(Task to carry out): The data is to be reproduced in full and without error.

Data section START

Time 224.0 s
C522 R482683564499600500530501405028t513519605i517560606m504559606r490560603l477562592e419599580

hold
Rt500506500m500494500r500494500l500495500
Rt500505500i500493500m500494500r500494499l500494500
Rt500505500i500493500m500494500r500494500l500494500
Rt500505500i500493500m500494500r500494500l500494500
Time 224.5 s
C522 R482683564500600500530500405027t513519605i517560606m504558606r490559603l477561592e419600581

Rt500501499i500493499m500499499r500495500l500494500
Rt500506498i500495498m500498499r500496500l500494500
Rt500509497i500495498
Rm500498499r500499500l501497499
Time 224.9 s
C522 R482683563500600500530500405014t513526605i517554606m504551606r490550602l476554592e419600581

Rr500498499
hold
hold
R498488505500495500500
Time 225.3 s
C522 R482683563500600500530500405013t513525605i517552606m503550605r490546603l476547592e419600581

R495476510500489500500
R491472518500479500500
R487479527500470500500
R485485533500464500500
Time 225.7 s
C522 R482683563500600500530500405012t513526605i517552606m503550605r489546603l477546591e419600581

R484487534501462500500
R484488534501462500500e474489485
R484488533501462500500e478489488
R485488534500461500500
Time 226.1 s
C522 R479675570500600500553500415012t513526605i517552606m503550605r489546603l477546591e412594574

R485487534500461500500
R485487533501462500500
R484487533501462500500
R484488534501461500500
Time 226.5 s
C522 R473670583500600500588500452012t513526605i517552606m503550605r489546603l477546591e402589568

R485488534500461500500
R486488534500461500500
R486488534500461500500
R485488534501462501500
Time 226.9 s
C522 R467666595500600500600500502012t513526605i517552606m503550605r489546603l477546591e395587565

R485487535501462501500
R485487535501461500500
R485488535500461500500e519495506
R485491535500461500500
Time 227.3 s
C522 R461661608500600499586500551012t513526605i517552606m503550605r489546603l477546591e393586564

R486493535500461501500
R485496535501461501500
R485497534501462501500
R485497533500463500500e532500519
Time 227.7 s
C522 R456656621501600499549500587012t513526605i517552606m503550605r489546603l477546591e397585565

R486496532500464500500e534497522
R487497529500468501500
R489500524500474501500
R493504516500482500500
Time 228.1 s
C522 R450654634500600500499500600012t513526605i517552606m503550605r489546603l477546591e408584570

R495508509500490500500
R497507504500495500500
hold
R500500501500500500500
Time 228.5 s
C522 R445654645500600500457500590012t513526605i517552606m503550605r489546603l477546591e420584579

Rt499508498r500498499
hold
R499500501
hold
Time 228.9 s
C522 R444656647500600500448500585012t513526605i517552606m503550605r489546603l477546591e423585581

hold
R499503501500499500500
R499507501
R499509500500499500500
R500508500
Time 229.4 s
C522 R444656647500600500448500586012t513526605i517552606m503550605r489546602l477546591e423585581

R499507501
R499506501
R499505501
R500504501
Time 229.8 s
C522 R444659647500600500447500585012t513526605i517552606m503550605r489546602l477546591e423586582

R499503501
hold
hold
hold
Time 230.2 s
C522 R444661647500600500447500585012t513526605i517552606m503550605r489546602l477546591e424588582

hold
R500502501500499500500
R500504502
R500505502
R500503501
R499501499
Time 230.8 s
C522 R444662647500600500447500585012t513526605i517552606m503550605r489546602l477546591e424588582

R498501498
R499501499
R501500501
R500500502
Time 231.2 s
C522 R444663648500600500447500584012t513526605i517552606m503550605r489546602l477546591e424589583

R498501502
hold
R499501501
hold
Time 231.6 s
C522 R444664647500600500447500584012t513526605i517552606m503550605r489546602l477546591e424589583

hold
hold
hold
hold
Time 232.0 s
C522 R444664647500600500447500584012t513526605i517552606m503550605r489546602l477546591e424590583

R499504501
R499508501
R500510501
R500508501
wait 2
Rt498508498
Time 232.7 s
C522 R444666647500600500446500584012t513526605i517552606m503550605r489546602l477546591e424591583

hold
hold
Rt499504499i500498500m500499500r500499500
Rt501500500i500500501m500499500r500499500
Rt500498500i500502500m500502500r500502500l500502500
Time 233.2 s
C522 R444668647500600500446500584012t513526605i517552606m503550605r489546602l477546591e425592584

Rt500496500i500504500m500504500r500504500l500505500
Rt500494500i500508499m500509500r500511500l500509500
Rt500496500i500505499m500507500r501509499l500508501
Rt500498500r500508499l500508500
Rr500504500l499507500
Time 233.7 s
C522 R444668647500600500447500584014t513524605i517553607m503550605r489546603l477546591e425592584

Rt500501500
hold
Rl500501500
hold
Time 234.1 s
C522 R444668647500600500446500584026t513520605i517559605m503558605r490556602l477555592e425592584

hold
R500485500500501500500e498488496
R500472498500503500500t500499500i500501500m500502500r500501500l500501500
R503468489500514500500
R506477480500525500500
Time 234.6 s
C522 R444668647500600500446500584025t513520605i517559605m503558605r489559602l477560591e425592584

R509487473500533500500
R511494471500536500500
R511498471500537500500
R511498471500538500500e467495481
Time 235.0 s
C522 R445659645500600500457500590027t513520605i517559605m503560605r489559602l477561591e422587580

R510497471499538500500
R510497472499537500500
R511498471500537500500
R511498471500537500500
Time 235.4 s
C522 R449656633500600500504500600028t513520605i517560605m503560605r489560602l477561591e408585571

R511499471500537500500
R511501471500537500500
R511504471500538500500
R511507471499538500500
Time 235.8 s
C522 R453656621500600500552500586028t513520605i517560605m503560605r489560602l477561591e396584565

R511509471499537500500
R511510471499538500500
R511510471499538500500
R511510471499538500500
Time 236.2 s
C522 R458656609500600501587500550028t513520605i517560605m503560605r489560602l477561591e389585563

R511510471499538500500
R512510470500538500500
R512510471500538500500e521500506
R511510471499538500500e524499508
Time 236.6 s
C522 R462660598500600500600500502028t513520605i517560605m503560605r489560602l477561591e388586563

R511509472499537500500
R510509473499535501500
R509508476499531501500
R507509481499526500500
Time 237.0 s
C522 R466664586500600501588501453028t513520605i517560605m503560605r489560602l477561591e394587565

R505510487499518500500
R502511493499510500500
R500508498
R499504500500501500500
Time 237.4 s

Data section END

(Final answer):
Time 224.0 s
C522 R482683564499600500530501405028t513519605i517560606m504559606r490560603l477562592e419599580

hold
Rt500506500m500494500r500494500l500495500
Rt500505500i500493500m500494500r500494499l500494500
Rt500505500i500493500m500494500r500494500l500494500
Rt500505500i500493500m500494500r500494500l500494500
Time 224.5 s
C522 R482683564500600500530500405027t513519605i517560606m504558606r490559603l477561592e419600581

Rt500501499i500493499m500499499r500495500l500494500
Rt500506498i500495498m500498499r500496500l500494500
Rt500509497i500495498
Rm500498499r500499500l501497499
Time 224.9 s
C522 R482683563500600500530500405014t513526605i517554606m504551606r490550602l476554592e419600581

Rr500498499
hold
hold
R498488505500495500500
Time 225.3 s
C522 R482683563500600500530500405013t513525605i517552606m503550605r490546603l476547592e419600581

R495476510500489500500
R491472518500479500500
R487479527500470500500
R485485533500464500500
Time 225.7 s
C522 R482683563500600500530500405012t513526605i517552606m503550605r489546603l477546591e419600581

R484487534501462500500
R484488534501462500500e474489485
R484488533501462500500e478489488
R485488534500461500500
Time 226.1 s
C522 R479675570500600500553500415012t513526605i517552606m503550605r489546603l477546591e412594574

R485487534500461500500
R485487533501462500500
R484487533501462500500
R484488534501461500500
Time 226.5 s
C522 R473670583500600500588500452012t513526605i517552606m503550605r489546603l477546591e402589568

R485488534500461500500
R486488534500461500500
R486488534500461500500
R485488534501462501500
Time 226.9 s
C522 R467666595500600500600500502012t513526605i517552606m503550605r489546603l477546591e395587565

R485487535501462501500
R485487535501461500500
R485488535500461500500e519495506
R485491535500461500500
Time 227.3 s
C522 R461661608500600499586500551012t513526605i517552606m503550605r489546603l477546591e393586564

R486493535500461501500
R485496535501461501500
R485497534501462501500
R485497533500463500500e532500519
Time 227.7 s
C522 R456656621501600499549500587012t513526605i517552606m503550605r489546603l477546591e397585565

R486496532500464500500e534497522
R487497529500468501500
R489500524500474501500
R493504516500482500500
Time 228.1 s
C522 R450654634500600500499500600012t513526605i517552606m503550605r489546603l477546591e408584570

R495508509500490500500
R497507504500495500500
hold
R500500501500500500500
Time 228.5 s
C522 R445654645500600500457500590012t513526605i517552606m503550605r489546603l477546591e420584579

Rt499508498r500498499
hold
R499500501
hold
Time 228.9 s
C522 R444656647500600500448500585012t513526605i517552606m503550605r489546603l477546591e423585581

hold
R499503501500499500500
R499507501
R499509500500499500500
R500508500
Time 229.4 s
C522 R444656647500600500448500586012t513526605i517552606m503550605r489546602l477546591e423585581

R499507501
R499506501
R499505501
R500504501
Time 229.8 s
C522 R444659647500600500447500585012t513526605i517552606m503550605r489546602l477546591e423586582

R499503501
hold
hold
hold
Time 230.2 s
C522 R444661647500600500447500585012t513526605i517552606m503550605r489546602l477546591e424588582

hold
R500502501500499500500
R500504502
R500505502
R500503501
R499501499
Time 230.8 s
C522 R444662647500600500447500585012t513526605i517552606m503550605r489546602l477546591e424588582

R498501498
R499501499
R501500501
R500500502
Time 231.2 s
C522 R444663648500600500447500584012t513526605i517552606m503550605r489546602l477546591e424589583

R498501502
hold
R499501501
hold
Time 231.6 s
C522 R444664647500600500447500584012t513526605i517552606m503550605r489546602l477546591e424589583

hold
hold
hold
hold
Time 232.0 s
C522 R444664647500600500447500584012t513526605i517552606m503550605r489546602l477546591e424590583

R499504501
R499508501
R500510501
R500508501
wait 2
Rt498508498
Time 232.7 s
C522 R444666647500600500446500584012t513526605i517552606m503550605r489546602l477546591e424591583

hold
hold
Rt499504499i500498500m500499500r500499500
Rt501500500i500500501m500499500r500499500
Rt500498500i500502500m500502500r500502500l500502500
Time 233.2 s
C522 R444668647500600500446500584012t513526605i517552606m503550605r489546602l477546591e425592584

Rt500496500i500504500m500504500r500504500l500505500
Rt500494500i500508499m500509500r500511500l500509500
Rt500496500i500505499m500507500r501509499l500508501
Rt500498500r500508499l500508500
Rr500504500l499507500
Time 233.7 s
C522 R444668647500600500447500584014t513524605i517553607m503550605r489546603l477546591e425592584

Rt500501500
hold
Rl500501500
hold
Time 234.1 s
C522 R444668647500600500446500584026t513520605i517559605m503558605r490556602l477555592e425592584

hold
R500485500500501500500e498488496
R500472498500503500500t500499500i500501500m500502500r500501500l500501500
R503468489500514500500
R506477480500525500500
Time 234.6 s
C522 R444668647500600500446500584025t513520605i517559605m503558605r489559602l477560591e425592584

R509487473500533500500
R511494471500536500500
R511498471500537500500
R511498471500538500500e467495481
Time 235.0 s
C522 R445659645500600500457500590027t513520605i517559605m503560605r489559602l477561591e422587580

R510497471499538500500
R510497472499537500500
R511498471500537500500
R511498471500537500500
Time 235.4 s
C522 R449656633500600500504500600028t513520605i517560605m503560605r489560602l477561591e408585571

R511499471500537500500
R511501471500537500500
R511504471500538500500
R511507471499538500500
Time 235.8 s
C522 R453656621500600500552500586028t513520605i517560605m503560605r489560602l477561591e396584565

R511509471499537500500
R511510471499538500500
R511510471499538500500
R511510471499538500500
Time 236.2 s
C522 R458656609500600501587500550028t513520605i517560605m503560605r489560602l477561591e389585563

R511510471499538500500
R512510470500538500500
R512510471500538500500e521500506
R511510471499538500500e524499508
Time 236.6 s
C522 R462660598500600500600500502028t513520605i517560605m503560605r489560602l477561591e388586563

R511509472499537500500
R510509473499535501500
R509508476499531501500
R507509481499526500500
Time 237.0 s
C522 R466664586500600501588501453028t513520605i517560605m503560605r489560602l477561591e394587565

R505510487499518500500
R502511493499510500500
R500508498
R499504500500501500500
Time 237.4 s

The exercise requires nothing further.